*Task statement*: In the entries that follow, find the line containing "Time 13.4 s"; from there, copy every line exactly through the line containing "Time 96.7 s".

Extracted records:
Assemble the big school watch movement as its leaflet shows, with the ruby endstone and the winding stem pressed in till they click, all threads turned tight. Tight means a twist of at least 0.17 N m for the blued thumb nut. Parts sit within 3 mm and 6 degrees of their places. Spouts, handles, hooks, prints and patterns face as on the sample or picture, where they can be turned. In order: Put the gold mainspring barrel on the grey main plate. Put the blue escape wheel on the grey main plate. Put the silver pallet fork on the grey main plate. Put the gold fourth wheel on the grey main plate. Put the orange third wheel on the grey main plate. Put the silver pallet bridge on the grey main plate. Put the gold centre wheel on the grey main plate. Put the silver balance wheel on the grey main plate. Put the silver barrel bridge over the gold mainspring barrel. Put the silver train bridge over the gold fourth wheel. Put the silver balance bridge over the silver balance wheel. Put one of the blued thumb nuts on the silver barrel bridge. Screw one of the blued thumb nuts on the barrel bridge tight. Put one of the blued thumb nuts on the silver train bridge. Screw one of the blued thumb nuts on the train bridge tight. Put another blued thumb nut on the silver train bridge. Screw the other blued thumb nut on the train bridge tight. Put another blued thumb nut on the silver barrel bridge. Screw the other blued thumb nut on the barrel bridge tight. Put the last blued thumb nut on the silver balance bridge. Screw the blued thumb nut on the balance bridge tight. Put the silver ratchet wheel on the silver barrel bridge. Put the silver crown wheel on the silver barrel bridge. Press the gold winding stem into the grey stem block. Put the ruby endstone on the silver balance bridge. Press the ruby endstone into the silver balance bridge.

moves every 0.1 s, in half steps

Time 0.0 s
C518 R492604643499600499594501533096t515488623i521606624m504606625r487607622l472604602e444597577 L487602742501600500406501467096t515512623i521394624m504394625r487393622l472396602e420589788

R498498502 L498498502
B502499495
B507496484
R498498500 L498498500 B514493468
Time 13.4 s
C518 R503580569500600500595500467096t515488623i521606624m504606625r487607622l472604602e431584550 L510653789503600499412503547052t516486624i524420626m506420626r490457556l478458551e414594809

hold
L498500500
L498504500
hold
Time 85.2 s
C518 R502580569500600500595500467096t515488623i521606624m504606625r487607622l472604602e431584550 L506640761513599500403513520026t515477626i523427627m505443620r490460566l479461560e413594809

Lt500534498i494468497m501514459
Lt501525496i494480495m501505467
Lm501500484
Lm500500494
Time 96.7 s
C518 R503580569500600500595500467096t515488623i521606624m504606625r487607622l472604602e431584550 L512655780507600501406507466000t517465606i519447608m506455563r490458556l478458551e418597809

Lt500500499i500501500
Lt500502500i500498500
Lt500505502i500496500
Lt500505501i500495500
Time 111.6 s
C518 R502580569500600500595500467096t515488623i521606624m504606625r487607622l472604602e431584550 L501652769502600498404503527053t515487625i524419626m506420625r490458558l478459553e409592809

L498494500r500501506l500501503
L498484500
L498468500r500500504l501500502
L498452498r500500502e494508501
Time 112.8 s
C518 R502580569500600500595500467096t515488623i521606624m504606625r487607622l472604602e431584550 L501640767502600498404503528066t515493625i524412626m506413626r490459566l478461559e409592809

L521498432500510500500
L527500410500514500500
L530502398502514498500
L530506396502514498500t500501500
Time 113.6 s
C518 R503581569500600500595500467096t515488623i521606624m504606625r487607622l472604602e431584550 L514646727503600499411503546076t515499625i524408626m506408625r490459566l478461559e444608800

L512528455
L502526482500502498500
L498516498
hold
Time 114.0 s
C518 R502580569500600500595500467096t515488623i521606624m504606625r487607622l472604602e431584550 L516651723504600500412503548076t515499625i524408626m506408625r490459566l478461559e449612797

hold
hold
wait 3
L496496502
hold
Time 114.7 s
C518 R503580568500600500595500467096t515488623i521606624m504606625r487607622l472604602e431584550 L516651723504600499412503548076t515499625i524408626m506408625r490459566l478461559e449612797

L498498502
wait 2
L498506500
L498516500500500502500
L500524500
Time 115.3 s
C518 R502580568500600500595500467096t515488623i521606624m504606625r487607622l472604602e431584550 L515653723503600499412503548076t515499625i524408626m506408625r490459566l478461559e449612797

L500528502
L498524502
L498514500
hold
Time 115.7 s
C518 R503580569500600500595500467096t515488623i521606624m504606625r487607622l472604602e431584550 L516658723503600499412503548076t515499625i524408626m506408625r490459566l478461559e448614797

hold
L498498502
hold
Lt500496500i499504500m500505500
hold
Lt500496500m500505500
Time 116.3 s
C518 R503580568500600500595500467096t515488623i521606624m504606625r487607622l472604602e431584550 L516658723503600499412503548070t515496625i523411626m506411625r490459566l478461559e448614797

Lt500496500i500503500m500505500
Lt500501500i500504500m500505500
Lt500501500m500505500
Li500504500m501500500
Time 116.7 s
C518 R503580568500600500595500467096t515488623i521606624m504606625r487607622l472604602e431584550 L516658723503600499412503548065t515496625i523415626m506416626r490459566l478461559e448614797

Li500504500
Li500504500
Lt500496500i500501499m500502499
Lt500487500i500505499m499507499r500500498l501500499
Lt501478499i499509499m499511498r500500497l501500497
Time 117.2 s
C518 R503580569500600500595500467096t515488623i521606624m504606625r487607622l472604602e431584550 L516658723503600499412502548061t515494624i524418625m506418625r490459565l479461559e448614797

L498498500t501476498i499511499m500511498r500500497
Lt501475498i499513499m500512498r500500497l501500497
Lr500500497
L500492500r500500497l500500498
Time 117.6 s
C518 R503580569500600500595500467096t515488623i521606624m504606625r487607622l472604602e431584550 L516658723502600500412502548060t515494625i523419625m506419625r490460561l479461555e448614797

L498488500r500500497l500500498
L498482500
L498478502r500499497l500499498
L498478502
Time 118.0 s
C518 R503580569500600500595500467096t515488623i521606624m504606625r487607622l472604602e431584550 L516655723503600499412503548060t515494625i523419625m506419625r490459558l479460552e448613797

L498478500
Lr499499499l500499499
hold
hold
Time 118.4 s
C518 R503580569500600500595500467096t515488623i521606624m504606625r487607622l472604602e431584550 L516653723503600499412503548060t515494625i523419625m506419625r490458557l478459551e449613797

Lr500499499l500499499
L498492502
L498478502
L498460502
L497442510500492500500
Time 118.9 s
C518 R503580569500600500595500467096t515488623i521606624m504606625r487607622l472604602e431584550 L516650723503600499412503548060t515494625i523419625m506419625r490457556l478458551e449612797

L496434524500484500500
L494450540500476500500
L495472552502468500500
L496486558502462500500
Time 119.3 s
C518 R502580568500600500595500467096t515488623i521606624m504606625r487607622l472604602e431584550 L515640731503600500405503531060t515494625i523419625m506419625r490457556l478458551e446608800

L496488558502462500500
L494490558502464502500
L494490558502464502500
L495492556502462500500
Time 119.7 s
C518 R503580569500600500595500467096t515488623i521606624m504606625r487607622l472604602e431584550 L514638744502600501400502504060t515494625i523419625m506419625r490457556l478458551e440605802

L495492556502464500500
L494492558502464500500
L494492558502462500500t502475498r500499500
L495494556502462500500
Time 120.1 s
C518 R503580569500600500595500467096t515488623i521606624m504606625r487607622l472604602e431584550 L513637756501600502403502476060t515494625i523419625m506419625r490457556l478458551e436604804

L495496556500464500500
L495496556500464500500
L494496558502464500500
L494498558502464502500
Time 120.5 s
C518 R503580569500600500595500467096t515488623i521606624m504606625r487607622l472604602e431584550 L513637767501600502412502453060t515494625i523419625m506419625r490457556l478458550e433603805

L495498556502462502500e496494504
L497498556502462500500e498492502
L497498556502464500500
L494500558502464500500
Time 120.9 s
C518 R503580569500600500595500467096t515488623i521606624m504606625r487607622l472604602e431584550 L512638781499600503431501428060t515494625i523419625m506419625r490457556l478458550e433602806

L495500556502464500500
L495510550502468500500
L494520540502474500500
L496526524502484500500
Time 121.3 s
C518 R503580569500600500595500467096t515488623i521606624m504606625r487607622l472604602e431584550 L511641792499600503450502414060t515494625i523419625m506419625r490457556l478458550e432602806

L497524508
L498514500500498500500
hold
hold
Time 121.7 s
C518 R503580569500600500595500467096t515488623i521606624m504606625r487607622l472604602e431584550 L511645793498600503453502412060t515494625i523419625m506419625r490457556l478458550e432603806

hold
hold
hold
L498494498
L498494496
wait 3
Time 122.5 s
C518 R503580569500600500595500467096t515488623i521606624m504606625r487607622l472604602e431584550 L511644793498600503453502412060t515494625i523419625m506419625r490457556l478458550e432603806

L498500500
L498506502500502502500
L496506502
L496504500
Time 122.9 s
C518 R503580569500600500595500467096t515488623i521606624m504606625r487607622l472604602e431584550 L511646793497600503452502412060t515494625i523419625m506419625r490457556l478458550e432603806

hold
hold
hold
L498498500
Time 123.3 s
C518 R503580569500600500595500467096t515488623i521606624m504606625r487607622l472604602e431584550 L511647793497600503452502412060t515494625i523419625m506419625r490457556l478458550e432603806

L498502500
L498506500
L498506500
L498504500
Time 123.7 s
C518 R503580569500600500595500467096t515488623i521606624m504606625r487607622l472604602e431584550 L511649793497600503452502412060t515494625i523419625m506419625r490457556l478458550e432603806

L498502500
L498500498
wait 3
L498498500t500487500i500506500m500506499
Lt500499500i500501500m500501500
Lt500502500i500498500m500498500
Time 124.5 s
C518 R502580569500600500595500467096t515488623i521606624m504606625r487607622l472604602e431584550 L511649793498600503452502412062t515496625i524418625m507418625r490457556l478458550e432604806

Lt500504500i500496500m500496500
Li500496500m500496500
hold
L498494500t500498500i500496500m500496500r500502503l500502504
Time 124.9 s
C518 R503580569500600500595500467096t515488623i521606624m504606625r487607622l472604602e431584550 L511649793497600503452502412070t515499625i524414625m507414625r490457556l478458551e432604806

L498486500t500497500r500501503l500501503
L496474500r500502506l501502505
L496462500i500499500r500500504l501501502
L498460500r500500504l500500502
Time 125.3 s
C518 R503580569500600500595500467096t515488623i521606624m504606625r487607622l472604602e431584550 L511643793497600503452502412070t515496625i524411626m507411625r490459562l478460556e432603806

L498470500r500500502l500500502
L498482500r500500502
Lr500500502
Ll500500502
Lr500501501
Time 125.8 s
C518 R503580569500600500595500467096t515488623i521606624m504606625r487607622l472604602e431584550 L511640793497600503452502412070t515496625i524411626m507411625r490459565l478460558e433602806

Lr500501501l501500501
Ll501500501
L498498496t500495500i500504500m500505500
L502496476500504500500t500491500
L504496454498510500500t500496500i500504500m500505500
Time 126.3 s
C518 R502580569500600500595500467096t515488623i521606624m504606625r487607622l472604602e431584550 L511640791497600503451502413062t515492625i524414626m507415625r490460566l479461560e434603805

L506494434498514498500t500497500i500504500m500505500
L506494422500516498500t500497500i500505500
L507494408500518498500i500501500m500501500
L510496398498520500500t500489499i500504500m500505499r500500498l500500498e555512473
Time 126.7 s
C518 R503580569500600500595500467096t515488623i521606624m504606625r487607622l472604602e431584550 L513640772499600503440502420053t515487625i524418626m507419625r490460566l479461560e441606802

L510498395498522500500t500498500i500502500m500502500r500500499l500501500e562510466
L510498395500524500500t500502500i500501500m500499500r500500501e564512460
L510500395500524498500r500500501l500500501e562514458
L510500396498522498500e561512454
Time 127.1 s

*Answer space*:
Time 13.4 s
C518 R503580569500600500595500467096t515488623i521606624m504606625r487607622l472604602e431584550 L510653789503600499412503547052t516486624i524420626m506420626r490457556l478458551e414594809

hold
L498500500
L498504500
hold
Time 85.2 s
C518 R502580569500600500595500467096t515488623i521606624m504606625r487607622l472604602e431584550 L506640761513599500403513520026t515477626i523427627m505443620r490460566l479461560e413594809

Lt500534498i494468497m501514459
Lt501525496i494480495m501505467
Lm501500484
Lm500500494
Time 96.7 s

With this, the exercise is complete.